Now, I am not a fan of July 21 decisions, primarily because they do not address the core issue of the crisis - too much debt in the system and too little growth. EFSF purchasing sovereign bonds and lending to insolvent states is not going to reduce the debt pile accumulated by European Governments. Nor will extending maturity and lowering interest rates on its loans help improve economic situation in PIIGS and beyond. So I would disagree with ESRB on the first bullet point.

Calling for adoption of sustainable fiscal policies and growth enhancing measures is like telling a person sinking in a bog to pull harder on his hair. Fiscal sustainability is not being delivered in any of the PIIGS so far, and there is absolutely no appetite for any Government in Europe to take properly drastic measures required to get their finances on sustainable path. Even the very definition of sustainability used by EU is a mad one (let alone not a single state actually adhered to it so far with exception of Finland). A deficit of 3% pa means that you get to 100% debt/GDP ratio in longer time than with a deficit of 5% pa. But you will still get there, folks. Debt to GDP ratio of 60% is only sustainable if, in the environment of 3% 10-year yields your economy expands by more than 1.8% pa (assuming no population growth and no amortization and depreciation under balanced budget). That has not happened in the euro zone in any single 10 year period since we have full data for its members.
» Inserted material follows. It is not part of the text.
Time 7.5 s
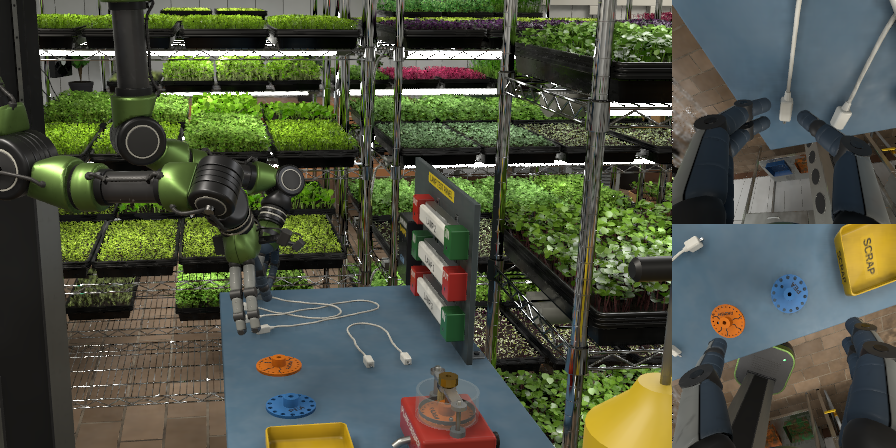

Growth-enhancing measures adoption is another case of pure 'wishful' thinking. In most of the Euro area and indeed in the EU Commission, this usually means more subsidies and more state spending. In parts of Central and Eastern Europe it usually means promoting real private sector competition and investment. Of course, we know who weathered the storm best in the last two recessions. But, hey, ESRB wouldn't make a call as to what it means by this "adopting... growth-enhancing measures" despite the fact that much of "growth enhancements" unleashed on euro area economies in recent past is precisely what got us into the current sovereign debt mess in the first place.

As per its last bullet point, one starts to wonder if ESRB is going down the slippery line of 'rhetoric ahead of action'. What does "enhancing the coordination and consistency of communication" mean? All of the EU policymakers 'speaking with one voice'? Curtailing or otherwise minimizing dissent? Controlling information flows? What the hell, pardon my French here, does it really mean, folks?
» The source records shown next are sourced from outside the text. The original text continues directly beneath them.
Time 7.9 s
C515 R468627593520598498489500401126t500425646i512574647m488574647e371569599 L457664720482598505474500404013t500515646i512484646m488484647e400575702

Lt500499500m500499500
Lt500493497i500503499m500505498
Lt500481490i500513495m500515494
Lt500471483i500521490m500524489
On a beefy ending, ESRB prescribes that: "Supervisors should coordinate efforts to strengthen bank capital, including having recourse to backstop facilities, taking also into account the need for transparent and consistent valuation of sovereign exposures. If necessary, this could benefit from the possibility for the European Financial Stability Facility to lend to governments in order to recapitalise banks, including in non-programme countries."
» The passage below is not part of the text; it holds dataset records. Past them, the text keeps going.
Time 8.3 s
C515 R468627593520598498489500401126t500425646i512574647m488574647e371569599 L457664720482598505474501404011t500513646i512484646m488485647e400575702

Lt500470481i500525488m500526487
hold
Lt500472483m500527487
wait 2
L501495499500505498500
I am sorry to say this, but if anyone reading this is going to vote in the Dail on the European Financial Stability Facility and Euro Area Loan Facility (Amendment) Bill 2011 you really have to understand this statement. In effect, ESRB here welcomes loading of the risks of insolvent banking systems - including in non-programme countries - into one single facility, the EFSF, which will have preventative powers to intervene in the markets to buy distressed debts of banks and sovereigns. In a sense, EFSF will become a super-dump - a motherload of super toxic financial refuse from both radioactively insolvent sovereigns and biochemically toxic banks. You wouldn't want THIS anywhere near your local constituency.